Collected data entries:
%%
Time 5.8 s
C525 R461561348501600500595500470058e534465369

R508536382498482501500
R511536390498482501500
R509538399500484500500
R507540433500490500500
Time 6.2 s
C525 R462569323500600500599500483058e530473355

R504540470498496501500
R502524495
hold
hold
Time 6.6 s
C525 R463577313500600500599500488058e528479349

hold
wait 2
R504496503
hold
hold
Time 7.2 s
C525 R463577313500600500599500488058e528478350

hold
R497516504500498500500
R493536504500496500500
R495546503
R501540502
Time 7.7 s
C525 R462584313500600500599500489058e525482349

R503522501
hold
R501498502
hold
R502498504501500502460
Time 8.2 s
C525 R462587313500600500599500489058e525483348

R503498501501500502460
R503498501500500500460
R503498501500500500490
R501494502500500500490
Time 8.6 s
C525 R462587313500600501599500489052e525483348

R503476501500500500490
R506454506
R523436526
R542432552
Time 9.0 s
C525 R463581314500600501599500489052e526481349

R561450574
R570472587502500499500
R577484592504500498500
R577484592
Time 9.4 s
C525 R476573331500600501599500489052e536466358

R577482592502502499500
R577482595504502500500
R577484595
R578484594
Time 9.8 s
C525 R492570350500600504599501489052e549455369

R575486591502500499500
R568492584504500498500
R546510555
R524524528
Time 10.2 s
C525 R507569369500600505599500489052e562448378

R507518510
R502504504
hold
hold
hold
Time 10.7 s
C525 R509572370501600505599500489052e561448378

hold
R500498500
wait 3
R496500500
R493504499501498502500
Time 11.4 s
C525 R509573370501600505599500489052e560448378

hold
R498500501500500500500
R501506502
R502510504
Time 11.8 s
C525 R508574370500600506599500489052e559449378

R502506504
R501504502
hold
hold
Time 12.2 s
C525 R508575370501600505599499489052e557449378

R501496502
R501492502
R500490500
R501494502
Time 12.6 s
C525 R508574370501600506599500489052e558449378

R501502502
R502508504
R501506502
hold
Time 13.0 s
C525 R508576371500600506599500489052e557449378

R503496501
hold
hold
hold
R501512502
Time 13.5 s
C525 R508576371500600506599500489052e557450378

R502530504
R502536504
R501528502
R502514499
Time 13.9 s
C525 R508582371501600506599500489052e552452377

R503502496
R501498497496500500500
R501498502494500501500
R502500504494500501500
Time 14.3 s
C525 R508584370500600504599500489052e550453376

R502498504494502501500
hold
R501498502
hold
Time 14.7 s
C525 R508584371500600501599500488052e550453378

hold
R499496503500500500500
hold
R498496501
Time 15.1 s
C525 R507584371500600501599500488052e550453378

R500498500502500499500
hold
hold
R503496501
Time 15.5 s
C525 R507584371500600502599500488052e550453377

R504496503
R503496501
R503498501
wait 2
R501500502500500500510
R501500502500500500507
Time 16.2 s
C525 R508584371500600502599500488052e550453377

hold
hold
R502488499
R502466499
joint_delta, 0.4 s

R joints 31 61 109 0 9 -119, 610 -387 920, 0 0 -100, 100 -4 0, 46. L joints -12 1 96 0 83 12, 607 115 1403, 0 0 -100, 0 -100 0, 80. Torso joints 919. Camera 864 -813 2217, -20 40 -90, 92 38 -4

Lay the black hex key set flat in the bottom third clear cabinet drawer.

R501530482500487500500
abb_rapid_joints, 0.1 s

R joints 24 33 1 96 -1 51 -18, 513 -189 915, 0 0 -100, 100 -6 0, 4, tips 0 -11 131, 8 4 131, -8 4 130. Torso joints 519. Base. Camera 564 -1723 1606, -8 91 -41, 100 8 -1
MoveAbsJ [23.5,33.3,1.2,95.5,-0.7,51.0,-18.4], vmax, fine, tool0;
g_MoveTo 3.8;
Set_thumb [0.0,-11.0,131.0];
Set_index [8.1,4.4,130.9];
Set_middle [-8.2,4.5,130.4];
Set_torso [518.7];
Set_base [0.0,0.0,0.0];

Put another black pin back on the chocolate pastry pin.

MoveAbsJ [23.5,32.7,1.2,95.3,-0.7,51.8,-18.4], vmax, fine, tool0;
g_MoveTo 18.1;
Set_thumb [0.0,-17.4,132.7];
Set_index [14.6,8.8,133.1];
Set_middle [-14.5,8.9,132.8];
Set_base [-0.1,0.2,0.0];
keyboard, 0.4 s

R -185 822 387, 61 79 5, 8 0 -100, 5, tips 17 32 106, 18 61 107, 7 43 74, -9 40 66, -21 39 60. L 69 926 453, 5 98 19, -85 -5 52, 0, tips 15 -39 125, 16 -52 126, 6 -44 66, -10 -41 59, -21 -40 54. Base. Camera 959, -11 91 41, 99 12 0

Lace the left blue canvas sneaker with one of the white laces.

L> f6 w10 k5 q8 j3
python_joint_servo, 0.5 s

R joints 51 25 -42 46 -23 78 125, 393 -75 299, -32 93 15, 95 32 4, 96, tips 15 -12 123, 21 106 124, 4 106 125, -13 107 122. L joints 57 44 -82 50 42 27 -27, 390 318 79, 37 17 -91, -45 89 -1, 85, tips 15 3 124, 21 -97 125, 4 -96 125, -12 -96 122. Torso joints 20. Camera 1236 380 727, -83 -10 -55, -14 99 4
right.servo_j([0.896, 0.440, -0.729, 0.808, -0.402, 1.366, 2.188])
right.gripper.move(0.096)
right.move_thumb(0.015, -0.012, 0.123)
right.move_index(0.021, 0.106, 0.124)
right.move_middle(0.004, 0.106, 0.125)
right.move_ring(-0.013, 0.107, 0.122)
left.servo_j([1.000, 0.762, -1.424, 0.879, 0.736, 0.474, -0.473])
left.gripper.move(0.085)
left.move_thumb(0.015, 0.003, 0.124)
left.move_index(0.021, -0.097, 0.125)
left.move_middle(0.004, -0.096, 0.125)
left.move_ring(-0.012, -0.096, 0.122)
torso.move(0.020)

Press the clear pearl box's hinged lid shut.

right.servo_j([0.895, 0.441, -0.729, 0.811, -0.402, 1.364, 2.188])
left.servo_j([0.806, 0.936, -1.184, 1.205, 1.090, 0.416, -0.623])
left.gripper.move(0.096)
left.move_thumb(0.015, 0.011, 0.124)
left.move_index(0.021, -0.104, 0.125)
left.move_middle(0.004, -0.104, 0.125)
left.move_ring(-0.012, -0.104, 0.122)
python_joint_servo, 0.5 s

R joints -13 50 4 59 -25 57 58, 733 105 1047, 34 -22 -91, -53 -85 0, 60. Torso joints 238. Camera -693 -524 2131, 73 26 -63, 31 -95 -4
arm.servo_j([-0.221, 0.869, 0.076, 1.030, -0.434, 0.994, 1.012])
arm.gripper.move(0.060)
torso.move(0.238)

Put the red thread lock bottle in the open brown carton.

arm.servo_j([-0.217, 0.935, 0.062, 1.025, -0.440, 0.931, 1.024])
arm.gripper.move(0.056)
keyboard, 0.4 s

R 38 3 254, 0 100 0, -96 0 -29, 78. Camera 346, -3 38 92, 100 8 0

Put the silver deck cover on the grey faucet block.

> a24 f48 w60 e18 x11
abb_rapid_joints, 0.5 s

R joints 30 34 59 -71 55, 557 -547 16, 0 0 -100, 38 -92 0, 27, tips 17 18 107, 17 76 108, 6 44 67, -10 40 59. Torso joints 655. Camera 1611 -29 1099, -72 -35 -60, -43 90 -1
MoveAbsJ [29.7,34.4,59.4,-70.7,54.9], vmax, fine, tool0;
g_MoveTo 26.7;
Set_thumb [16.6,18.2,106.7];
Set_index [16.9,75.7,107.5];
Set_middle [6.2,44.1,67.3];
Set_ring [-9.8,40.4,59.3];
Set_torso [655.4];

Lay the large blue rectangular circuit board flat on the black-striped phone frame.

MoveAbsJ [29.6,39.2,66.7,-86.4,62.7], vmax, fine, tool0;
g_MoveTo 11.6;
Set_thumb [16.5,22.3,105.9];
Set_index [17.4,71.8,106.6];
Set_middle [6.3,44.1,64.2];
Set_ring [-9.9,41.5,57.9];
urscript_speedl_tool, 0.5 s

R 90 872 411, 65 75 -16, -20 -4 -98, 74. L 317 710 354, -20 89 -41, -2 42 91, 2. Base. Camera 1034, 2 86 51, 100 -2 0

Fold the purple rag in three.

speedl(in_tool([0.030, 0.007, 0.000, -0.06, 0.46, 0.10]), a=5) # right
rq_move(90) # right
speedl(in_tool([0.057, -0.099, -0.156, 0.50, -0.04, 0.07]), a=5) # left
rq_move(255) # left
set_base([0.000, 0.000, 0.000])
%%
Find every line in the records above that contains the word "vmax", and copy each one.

MoveAbsJ [23.5,33.3,1.2,95.5,-0.7,51.0,-18.4], vmax, fine, tool0;
MoveAbsJ [23.5,32.7,1.2,95.3,-0.7,51.8,-18.4], vmax, fine, tool0;
MoveAbsJ [29.7,34.4,59.4,-70.7,54.9], vmax, fine, tool0;
MoveAbsJ [29.6,39.2,66.7,-86.4,62.7], vmax, fine, tool0;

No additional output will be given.